Uzun yıllardır bu sektördesiniz, yüksek saatçiliğin en zor yanları nedir sizce?
Bence günümüzün en büyük zorluğu ilgiyi hâlâ canlı tutabilmek. Müşterilerimiz daha genç, daha bilgili. Artık sadece güzel bir obje istemiyorlar, özgün ve anlamlı bir şeye sahip olmak istiyorlar. Bizim sektörümüz için kilit nokta, köklerimize sadık kalırken yenilikçi olabilmek.
Yılın yarısından fazlasını geride bıraktık. Zenith için 2025 nasıl geçti?
Bu sene 160. yıldönümümüzü kutladık; ancak benim için sadece geçen senelere baktığımız değil, Zenith’in ne kadar canlı ve geleceğe dönük bir marka olduğunu gördüğüm bir sene oldu. Ekiplerimizden, iş ortaklarımızdan ve özellikle dünyanın dört bir yanındaki müşterilerimizden aldığımız enerji, Zenith’in köklerine bağlı kalarak geleceğe güvenle ilerleyen bir dönemde olduğunu gösteriyor.

Bu sene karbon ve seramik gibi malzemeleri, tasarımsal açıdan renkli dokunuşları gördük Zenith saatlerinde. Önümüzdeki yılın yenilikleri için ipuçları var mı?

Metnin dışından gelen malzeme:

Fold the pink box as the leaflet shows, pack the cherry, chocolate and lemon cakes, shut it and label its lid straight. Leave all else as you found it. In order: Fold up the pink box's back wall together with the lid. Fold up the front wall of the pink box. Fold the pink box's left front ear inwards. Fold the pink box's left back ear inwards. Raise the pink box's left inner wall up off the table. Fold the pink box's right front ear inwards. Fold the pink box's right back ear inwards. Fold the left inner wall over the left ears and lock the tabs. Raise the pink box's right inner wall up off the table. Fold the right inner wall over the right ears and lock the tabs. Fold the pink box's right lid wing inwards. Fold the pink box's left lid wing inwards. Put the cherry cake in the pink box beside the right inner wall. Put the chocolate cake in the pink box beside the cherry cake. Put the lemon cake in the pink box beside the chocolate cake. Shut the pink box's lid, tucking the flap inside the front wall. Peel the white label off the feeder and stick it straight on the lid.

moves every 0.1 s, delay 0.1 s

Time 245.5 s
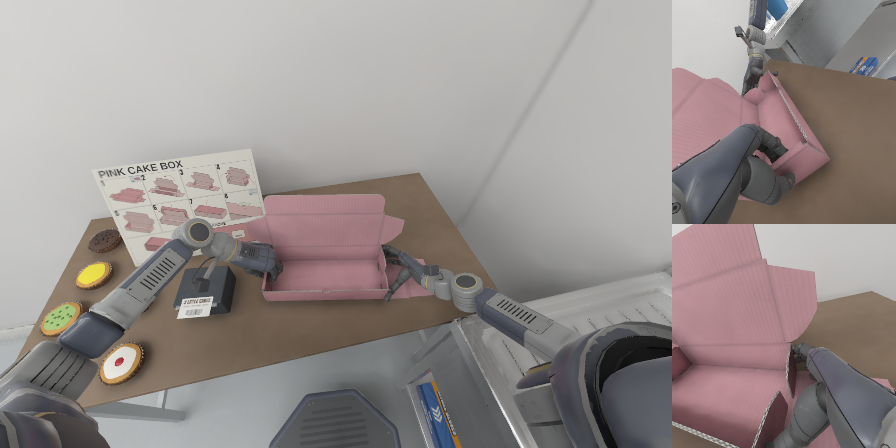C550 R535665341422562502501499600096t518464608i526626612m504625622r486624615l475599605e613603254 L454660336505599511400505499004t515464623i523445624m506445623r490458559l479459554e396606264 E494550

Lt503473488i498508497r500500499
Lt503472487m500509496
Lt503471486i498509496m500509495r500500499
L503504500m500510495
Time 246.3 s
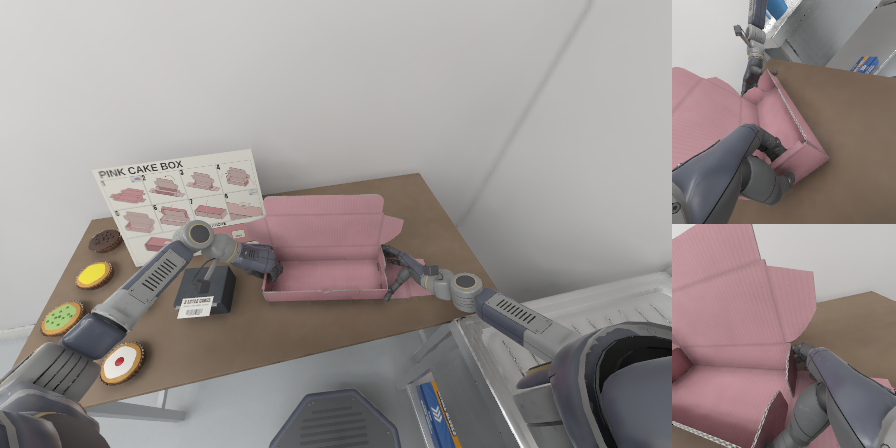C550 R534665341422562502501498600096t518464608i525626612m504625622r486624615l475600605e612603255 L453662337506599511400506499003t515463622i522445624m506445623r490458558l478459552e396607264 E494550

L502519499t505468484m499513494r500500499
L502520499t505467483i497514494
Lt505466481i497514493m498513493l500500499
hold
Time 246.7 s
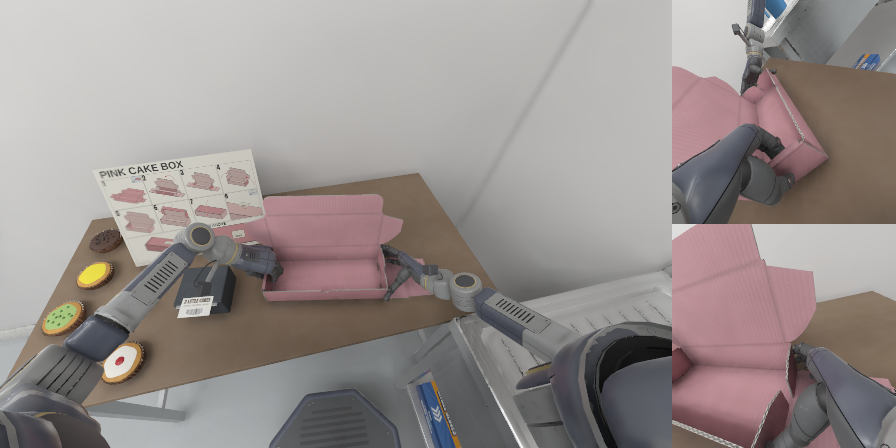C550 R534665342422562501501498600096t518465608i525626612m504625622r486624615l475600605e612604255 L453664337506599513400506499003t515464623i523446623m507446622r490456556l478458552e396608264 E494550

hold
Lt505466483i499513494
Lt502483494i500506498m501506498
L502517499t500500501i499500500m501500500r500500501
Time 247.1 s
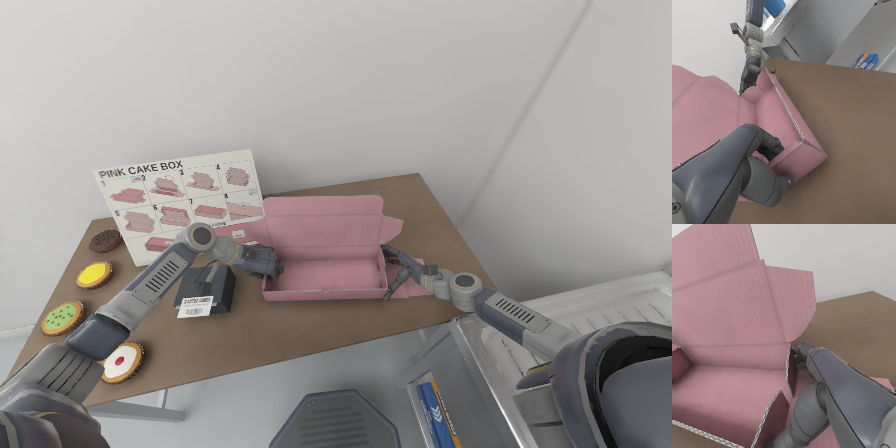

Şunu söyleyebilirim; sürprizlerimiz yine olacak. Malzemeler ve renkler önemli bir rol oynamaya devam edecek. Ancak her zamanki gibi kimliğimize de sadık kalacağız. Yolda olan birkaç proje var; henüz açıklayamasam da büyük heyecan yaratacaklarından eminim.
Sohbetimizi bitirirken bu yılın sektörde ses getiren haberlerinden birine, ABD’nin İsviçre’ye uyguladığı gümrük vergisine değinmek istiyorum. Yeni vergi tarifesi sektörde belirgin bir değişime yol açar mı?
Durumu yakından takip ediyoruz fakat ABD’deki müşterilerimize ve iş ortaklarımıza olan bağlılığımız değişmedi. Amerika, Zenith için önemli ve dinamik bir pazar. Bizim için önemli olan Amerikalı koleksiyonerler ve saat meraklılarıyla uzun vadeli ilişkiler kurmak ve marka etrafında deneyimler yaratarak bu bağı güçlendirmeye devam etmek.